La lista rossa degli animali in pericolo viene aggiornata ogni anno combinando ogni genere di fonti scientifiche e non scientifiche: spesso anche avvistamenti amatoriali vengono presi in considerazione per fare valutazioni, i bird watcher contribuiscono regolarmente alla valutazione sullo status degli uccelli a rischio estinzione. Si usano anche fototrappole, tracce e segni nell’ecosistema, ci sono studi pilota per fare ricorso anche a big data e algoritmi per valutare lo status di conservazione. L’impostazione, come detto, è rimanere prudenti: a dicembre 2020, come ogni anno, è stata aggiornata la lista e 31 specie sono state dichiarate estinte, perse per sempre oltre ogni ragionevole dubbio. Eppure, contro ogni previsione o ragionevole dubbio, a volte ritornano. Nella storia ci sono 350 specie che a vario titolo hanno conquistato lo status di specie Lazzaro. La più famosa è il celacanto, un pesce che gli zoologi credevano estinto insieme ai dinosauri, 66 milioni di anni fa, finché la naturalista Marjorie Courtenay-Latimer ne trovò uno in vendita in un mercato del Sudafrica. Il celacanto (Latimeria) non si era estinto, era solo riuscito a prosperare lontano da occhi indiscreti (anche se ogni tanto finiva nell’occasionale rete dei pescatori). Delle novanta specie originarie, due resistono ancora, ci sono nutrite colonie nell’area protetta di Saint Lucia, in Sudafrica al confine col Mozambico (Latimeria chalumnae), e in Indonesia (Latimeria menadoensis).

A volte questi ritrovamenti possono essere piuttosto avventurosi. È il caso dei cavalli del Caspio, una delle razze equine più piccole, nonché uno dei più antichi animali addomesticati dall’uomo. Si credevano perduti da millenni, quando una donna americana di nome Louise Laylin si trasferì in Iran dopo il matrimonio con un aristocratico locale, prima della rivoluzione. Qui aprì un centro per coltivare la sua grande passione, l’equitazione. I cavalli locali però erano troppo difficili da cavalcare, così decise di fare una spedizione alla ricerca di cavalli selvatici più “facili” e qui, in un’area remota del nord, trovò i cavallini estinti, una varietà Lazzaro del cavallo che non solo è stata ritrovata ma anche immediatamente rimessa al lavoro. Anche la storia più recente, quella delle Galápagos, è curiosa. La tartaruga era stata rintracciata a febbraio 2019 durante una spedizione del Giant tortoise restoration initiative.
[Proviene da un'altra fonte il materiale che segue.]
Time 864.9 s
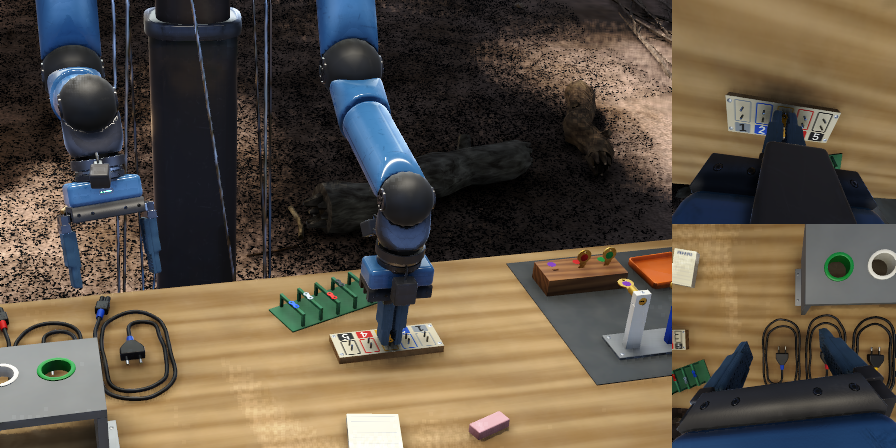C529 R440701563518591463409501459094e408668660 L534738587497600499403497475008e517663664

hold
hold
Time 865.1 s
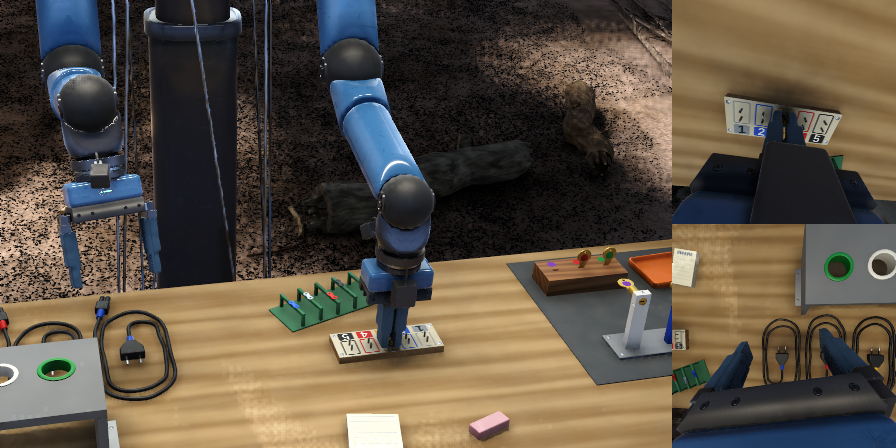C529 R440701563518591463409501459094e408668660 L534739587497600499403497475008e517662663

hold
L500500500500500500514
Era una centenaria così preziosa che fu subito evacuata dalle pericolose lave vulcaniche dell’isola di Fernandina. Da lì è stata portata in un centro per essere analizzata, ci sono voluti due anni di indagini per stabilire che quell’esemplare era effettivamente una specie Lazzaro, la tartaruga gigante creduta estinta cento anni prima. Il ministro dell’Ambiente dell’Ecuador Gustavo Manrique Miranda ha twittato con entusiasmo il responso, quel successo era anche una vittoria politica.

Quel giorno, però, il pensiero di molti è andato a un’altra tartaruga famosa, lonesome George, l’ultimo maschio di una specie simile, sempre delle Galápagos, la tartaruga dell’isola Pinta (Chelonoidis abingdonii). Anche questa era stata considerata estinta fino al ritrovamento di George, che divenne lonesome, solitario, dopo il fallimento dei tentativi di farlo accoppiare con specie simili per dare un futuro ai suoi geni. Quando George morì, nel 2012, è come se con lui fosse morta anche la sua intera specie.